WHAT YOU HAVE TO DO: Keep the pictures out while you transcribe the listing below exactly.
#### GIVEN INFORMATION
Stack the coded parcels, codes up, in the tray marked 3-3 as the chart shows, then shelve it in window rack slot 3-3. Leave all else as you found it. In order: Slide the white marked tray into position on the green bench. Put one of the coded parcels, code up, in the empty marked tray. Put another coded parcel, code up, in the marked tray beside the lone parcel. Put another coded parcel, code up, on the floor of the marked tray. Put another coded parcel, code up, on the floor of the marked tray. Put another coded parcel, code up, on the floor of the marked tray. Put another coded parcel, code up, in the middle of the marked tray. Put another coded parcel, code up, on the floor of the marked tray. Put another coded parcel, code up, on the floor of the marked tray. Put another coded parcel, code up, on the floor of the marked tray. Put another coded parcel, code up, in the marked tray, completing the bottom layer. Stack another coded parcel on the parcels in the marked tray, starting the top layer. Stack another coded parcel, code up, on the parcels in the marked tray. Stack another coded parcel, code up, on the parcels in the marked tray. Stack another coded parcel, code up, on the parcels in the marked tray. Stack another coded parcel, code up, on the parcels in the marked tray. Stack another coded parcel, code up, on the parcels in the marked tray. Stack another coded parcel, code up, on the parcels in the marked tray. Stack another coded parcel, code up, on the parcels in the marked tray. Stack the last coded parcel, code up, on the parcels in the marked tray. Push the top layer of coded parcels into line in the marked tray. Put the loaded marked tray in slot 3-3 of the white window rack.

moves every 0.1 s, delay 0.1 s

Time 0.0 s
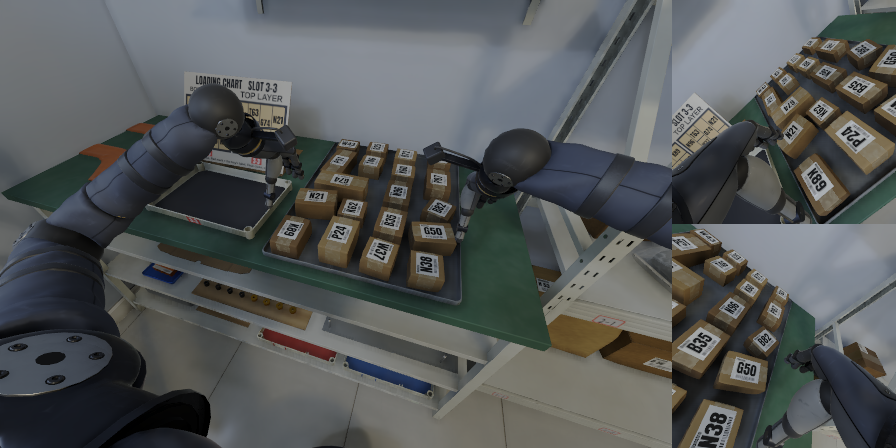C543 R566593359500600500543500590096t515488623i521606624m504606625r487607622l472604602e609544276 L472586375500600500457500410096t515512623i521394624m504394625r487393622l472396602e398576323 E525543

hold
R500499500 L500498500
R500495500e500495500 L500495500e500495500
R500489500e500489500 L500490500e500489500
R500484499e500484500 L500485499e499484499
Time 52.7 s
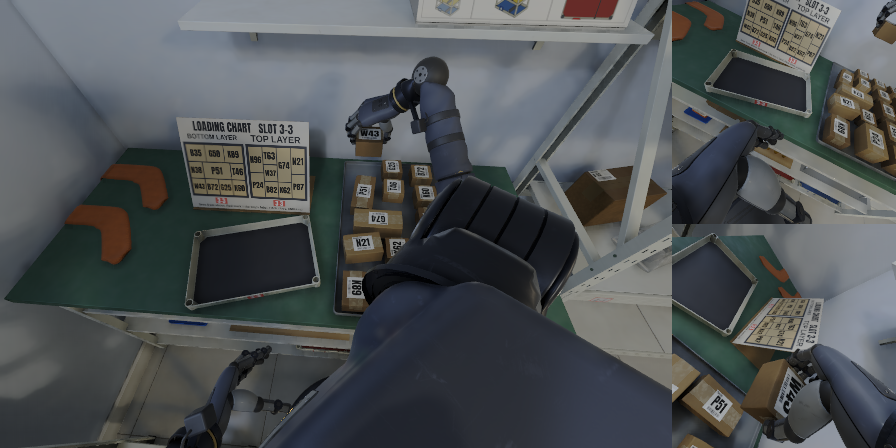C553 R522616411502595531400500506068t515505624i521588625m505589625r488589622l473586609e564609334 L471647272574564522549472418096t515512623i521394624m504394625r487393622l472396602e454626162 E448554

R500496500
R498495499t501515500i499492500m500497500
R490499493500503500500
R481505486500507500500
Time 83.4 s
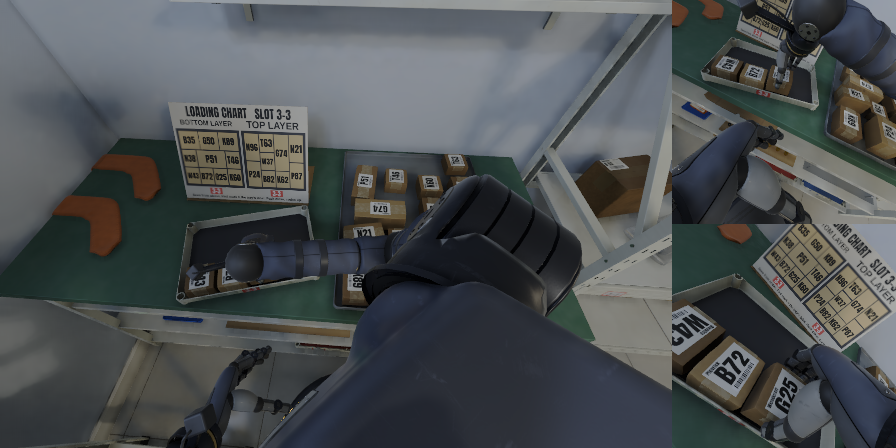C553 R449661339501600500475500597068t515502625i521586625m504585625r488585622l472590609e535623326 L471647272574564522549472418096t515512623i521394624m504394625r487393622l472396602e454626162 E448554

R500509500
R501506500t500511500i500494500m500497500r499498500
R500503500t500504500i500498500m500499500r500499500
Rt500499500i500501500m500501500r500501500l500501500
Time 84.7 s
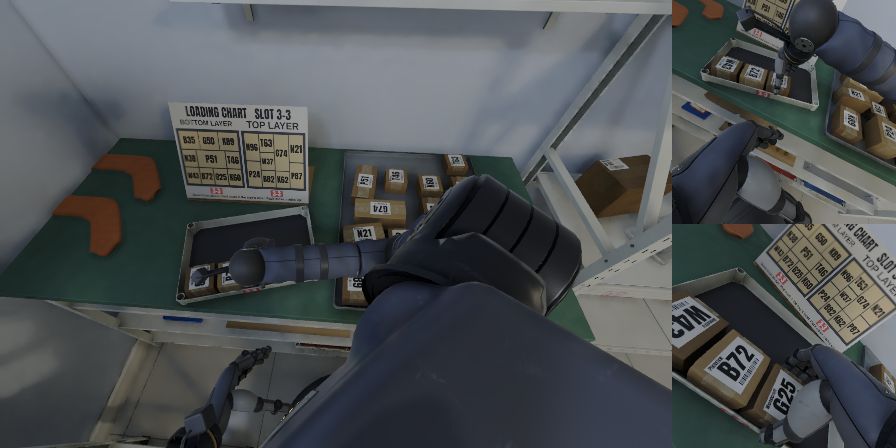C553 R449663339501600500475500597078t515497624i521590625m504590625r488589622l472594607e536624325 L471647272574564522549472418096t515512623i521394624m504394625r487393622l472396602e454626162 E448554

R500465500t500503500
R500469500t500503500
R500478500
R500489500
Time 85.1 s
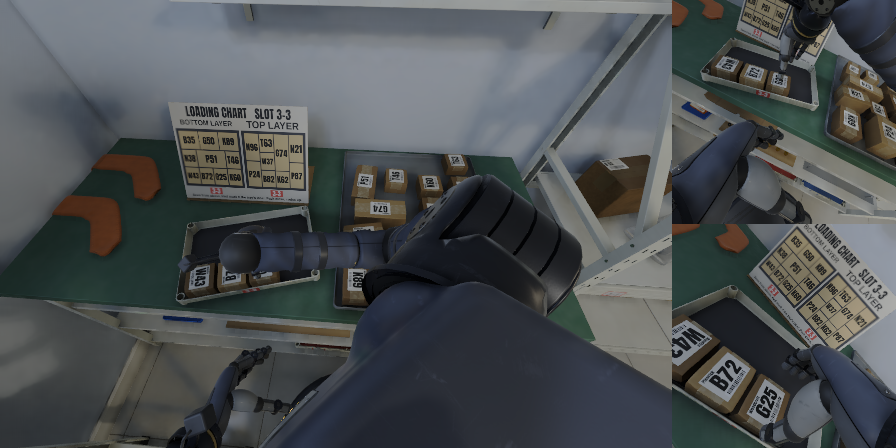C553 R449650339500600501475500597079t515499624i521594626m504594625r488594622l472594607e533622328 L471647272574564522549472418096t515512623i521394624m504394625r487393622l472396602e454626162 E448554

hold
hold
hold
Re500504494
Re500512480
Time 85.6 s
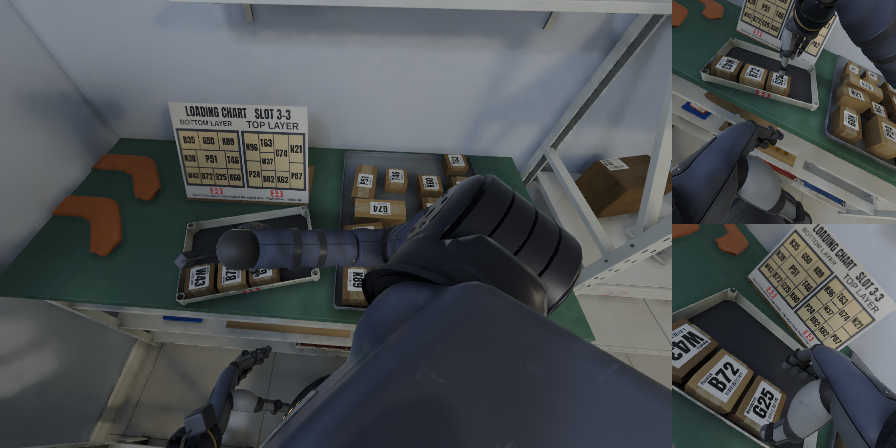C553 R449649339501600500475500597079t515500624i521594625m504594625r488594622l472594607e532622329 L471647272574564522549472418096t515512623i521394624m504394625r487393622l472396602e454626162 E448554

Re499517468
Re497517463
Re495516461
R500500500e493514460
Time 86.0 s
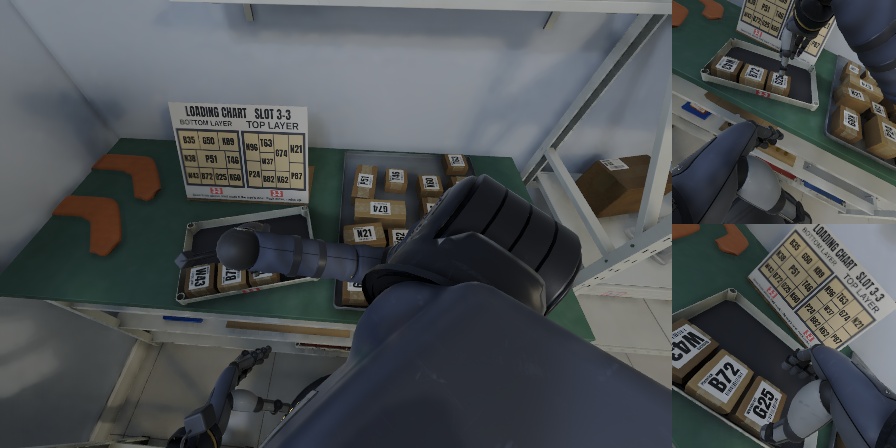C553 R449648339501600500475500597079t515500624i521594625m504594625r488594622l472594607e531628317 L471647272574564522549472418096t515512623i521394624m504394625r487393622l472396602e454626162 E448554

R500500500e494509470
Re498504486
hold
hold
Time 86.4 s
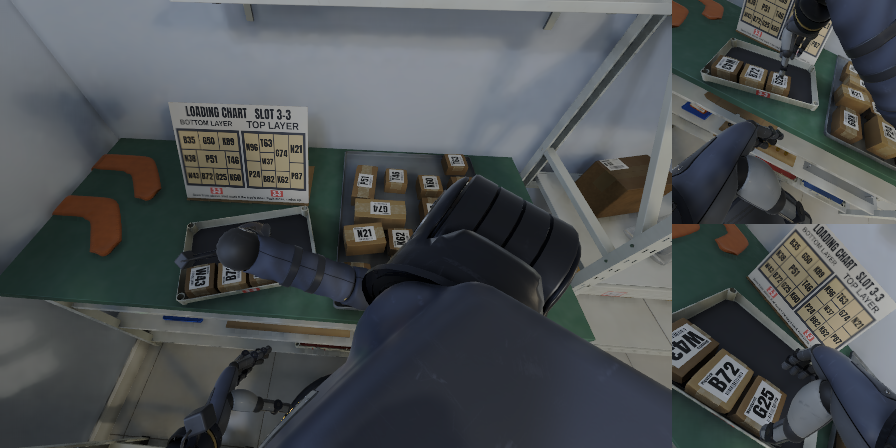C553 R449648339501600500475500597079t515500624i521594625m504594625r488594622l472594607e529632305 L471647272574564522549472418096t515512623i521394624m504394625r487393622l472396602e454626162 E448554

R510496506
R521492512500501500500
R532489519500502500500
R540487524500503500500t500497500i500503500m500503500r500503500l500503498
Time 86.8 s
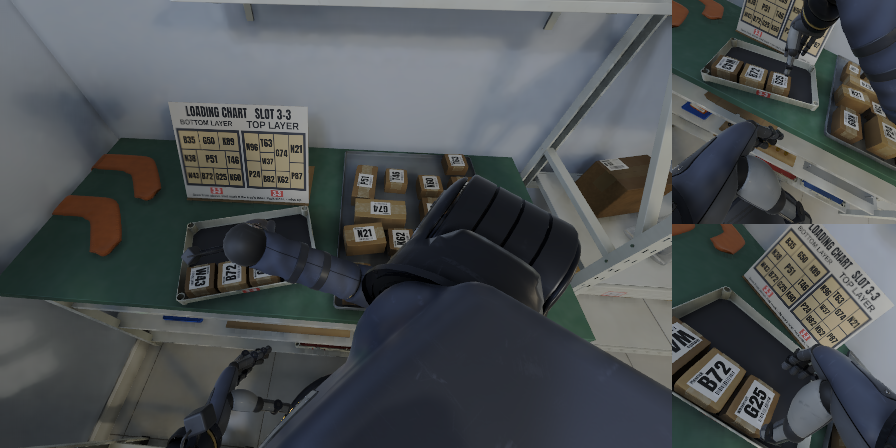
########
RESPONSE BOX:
Stack the coded parcels, codes up, in the tray marked 3-3 as the chart shows, then shelve it in window rack slot 3-3. Leave all else as you found it. In order: Slide the white marked tray into position on the green bench. Put one of the coded parcels, code up, in the empty marked tray. Put another coded parcel, code up, in the marked tray beside the lone parcel. Put another coded parcel, code up, on the floor of the marked tray. Put another coded parcel, code up, on the floor of the marked tray. Put another coded parcel, code up, on the floor of the marked tray. Put another coded parcel, code up, in the middle of the marked tray. Put another coded parcel, code up, on the floor of the marked tray. Put another coded parcel, code up, on the floor of the marked tray. Put another coded parcel, code up, on the floor of the marked tray. Put another coded parcel, code up, in the marked tray, completing the bottom layer. Stack another coded parcel on the parcels in the marked tray, starting the top layer. Stack another coded parcel, code up, on the parcels in the marked tray. Stack another coded parcel, code up, on the parcels in the marked tray. Stack another coded parcel, code up, on the parcels in the marked tray. Stack another coded parcel, code up, on the parcels in the marked tray. Stack another coded parcel, code up, on the parcels in the marked tray. Stack another coded parcel, code up, on the parcels in the marked tray. Stack another coded parcel, code up, on the parcels in the marked tray. Stack the last coded parcel, code up, on the parcels in the marked tray. Push the top layer of coded parcels into line in the marked tray. Put the loaded marked tray in slot 3-3 of the white window rack.

moves every 0.1 s, delay 0.1 s

Time 0.0 s
C543 R566593359500600500543500590096t515488623i521606624m504606625r487607622l472604602e609544276 L472586375500600500457500410096t515512623i521394624m504394625r487393622l472396602e398576323 E525543

hold
R500499500 L500498500
R500495500e500495500 L500495500e500495500
R500489500e500489500 L500490500e500489500
R500484499e500484500 L500485499e499484499
Time 52.7 s
C553 R522616411502595531400500506068t515505624i521588625m505589625r488589622l473586609e564609334 L471647272574564522549472418096t515512623i521394624m504394625r487393622l472396602e454626162 E448554

R500496500
R498495499t501515500i499492500m500497500
R490499493500503500500
R481505486500507500500
Time 83.4 s
C553 R449661339501600500475500597068t515502625i521586625m504585625r488585622l472590609e535623326 L471647272574564522549472418096t515512623i521394624m504394625r487393622l472396602e454626162 E448554

R500509500
R501506500t500511500i500494500m500497500r499498500
R500503500t500504500i500498500m500499500r500499500
Rt500499500i500501500m500501500r500501500l500501500
Time 84.7 s
C553 R449663339501600500475500597078t515497624i521590625m504590625r488589622l472594607e536624325 L471647272574564522549472418096t515512623i521394624m504394625r487393622l472396602e454626162 E448554

R500465500t500503500
R500469500t500503500
R500478500
R500489500
Time 85.1 s
C553 R449650339500600501475500597079t515499624i521594626m504594625r488594622l472594607e533622328 L471647272574564522549472418096t515512623i521394624m504394625r487393622l472396602e454626162 E448554

hold
hold
hold
Re500504494
Re500512480
Time 85.6 s
C553 R449649339501600500475500597079t515500624i521594625m504594625r488594622l472594607e532622329 L471647272574564522549472418096t515512623i521394624m504394625r487393622l472396602e454626162 E448554

Re499517468
Re497517463
Re495516461
R500500500e493514460
Time 86.0 s
C553 R449648339501600500475500597079t515500624i521594625m504594625r488594622l472594607e531628317 L471647272574564522549472418096t515512623i521394624m504394625r487393622l472396602e454626162 E448554

R500500500e494509470
Re498504486
hold
hold
Time 86.4 s
C553 R449648339501600500475500597079t515500624i521594625m504594625r488594622l472594607e529632305 L471647272574564522549472418096t515512623i521394624m504394625r487393622l472396602e454626162 E448554

R510496506
R521492512500501500500
R532489519500502500500
R540487524500503500500t500497500i500503500m500503500r500503500l500503498
Time 86.8 s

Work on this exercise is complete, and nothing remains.